Morquio syndrome, also known as mucopolysaccharidosis type IV (MPS IV), is a rare metabolic disorder that affects the bodys ability to process certain types of sugar molecules called glycosaminoglycans (GAGs) . In Morquio syndrome, the specific GAG that builds up in the body is called keratan sulfate. This birth defect is autosomal recessive and is a type of lysosomal storage disorder.

Patients with Morquio syndrome appear healthy at birth, and the age of onset is usually between 1 and 3 years of age. Morquio syndrome causes progressive changes to the skeleton of the ribs and chest, which may lead to neurological complications such as nerve compression. Patients may also have hearing loss and clouded corneas. Intelligence is usually normal unless a patient has untreated hydrocephalus.

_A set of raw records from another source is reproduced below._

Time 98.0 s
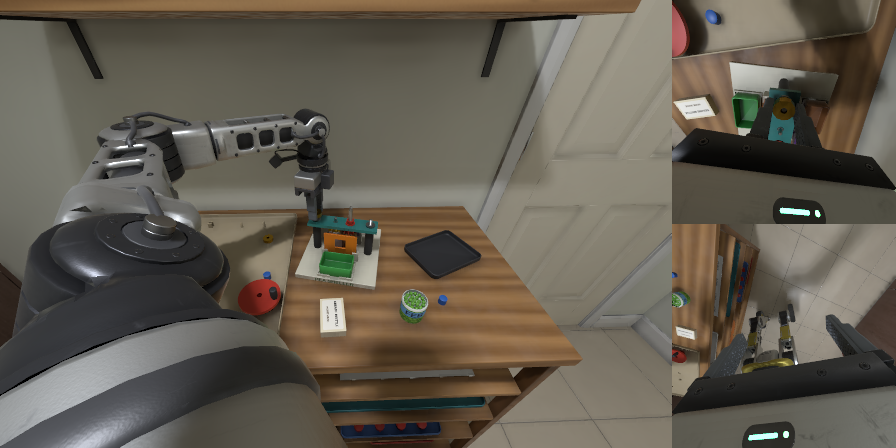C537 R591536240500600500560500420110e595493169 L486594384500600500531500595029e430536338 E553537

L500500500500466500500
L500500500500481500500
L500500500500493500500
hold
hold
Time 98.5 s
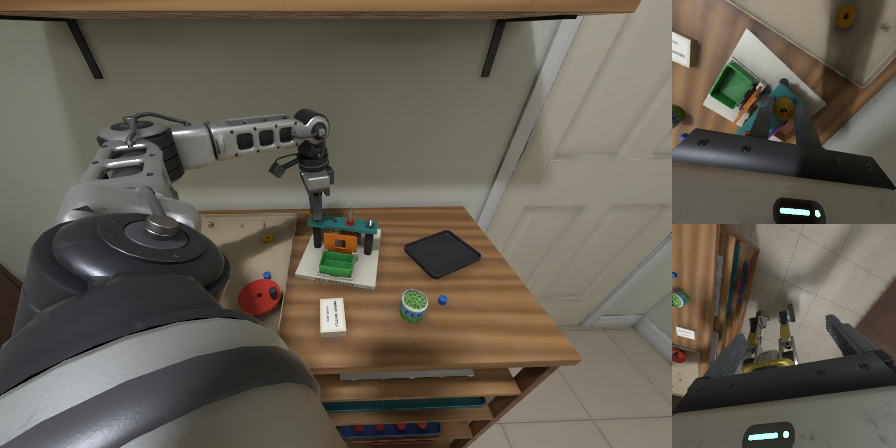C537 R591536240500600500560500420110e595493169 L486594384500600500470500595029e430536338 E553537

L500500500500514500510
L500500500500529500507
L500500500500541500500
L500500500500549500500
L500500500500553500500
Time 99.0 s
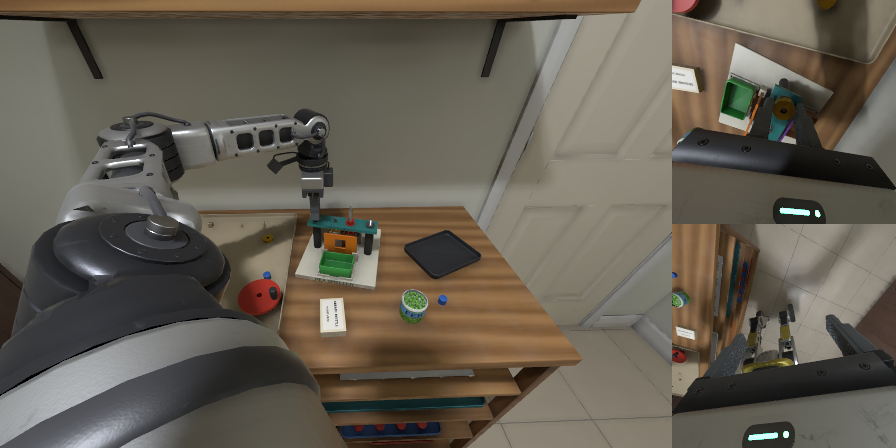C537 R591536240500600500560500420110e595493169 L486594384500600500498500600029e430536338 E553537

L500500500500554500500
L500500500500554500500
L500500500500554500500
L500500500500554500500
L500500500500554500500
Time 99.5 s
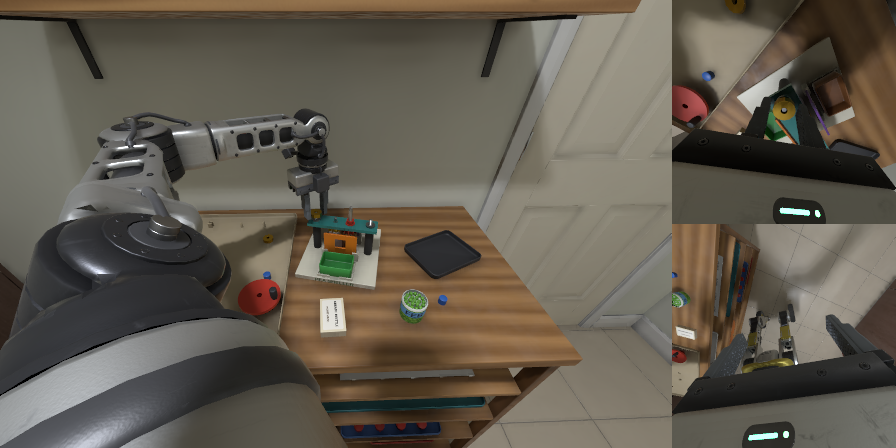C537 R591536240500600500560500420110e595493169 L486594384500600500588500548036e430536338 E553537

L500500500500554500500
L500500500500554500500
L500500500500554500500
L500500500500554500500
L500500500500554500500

Babies may show little sign of the disease, but as more and more cells become damaged, symptoms start to appear. The condition belongs to a group of diseases called mucopolysaccharidoses (MPSs). MPS IV is also known as Morquio syndrome. There are two forms of Morquio syndrome, A and B, referred to as Morquio A and Morquio B syndrome or MPS IVA and MPS IVB. The two forms are distinguished by the gene product involved; Type A involves a malfunction in the GALNS gene, while Type B involves a malfunction of the GLB1 gene.

The major radiographic features of Morquio syndrome include marked platyspondyly in the thoracic and lumbar spine. The shape of the vertebrae changes from ovoid to ovoid with anterior projection to flat. Odontoid hypoplasia with atlantoaxial instability is typical. Thoracolumbar kyphosis can develop over time and can result in spinal cord compression. The skull is mildly dolichocephalic (elongated) with underdevelopment of mastoid cells and flat or concave mandibular condyles. Upper cervical spine instability along with compression of the spinal cord is a serious complication that can occur at any age in Morquio syndrome.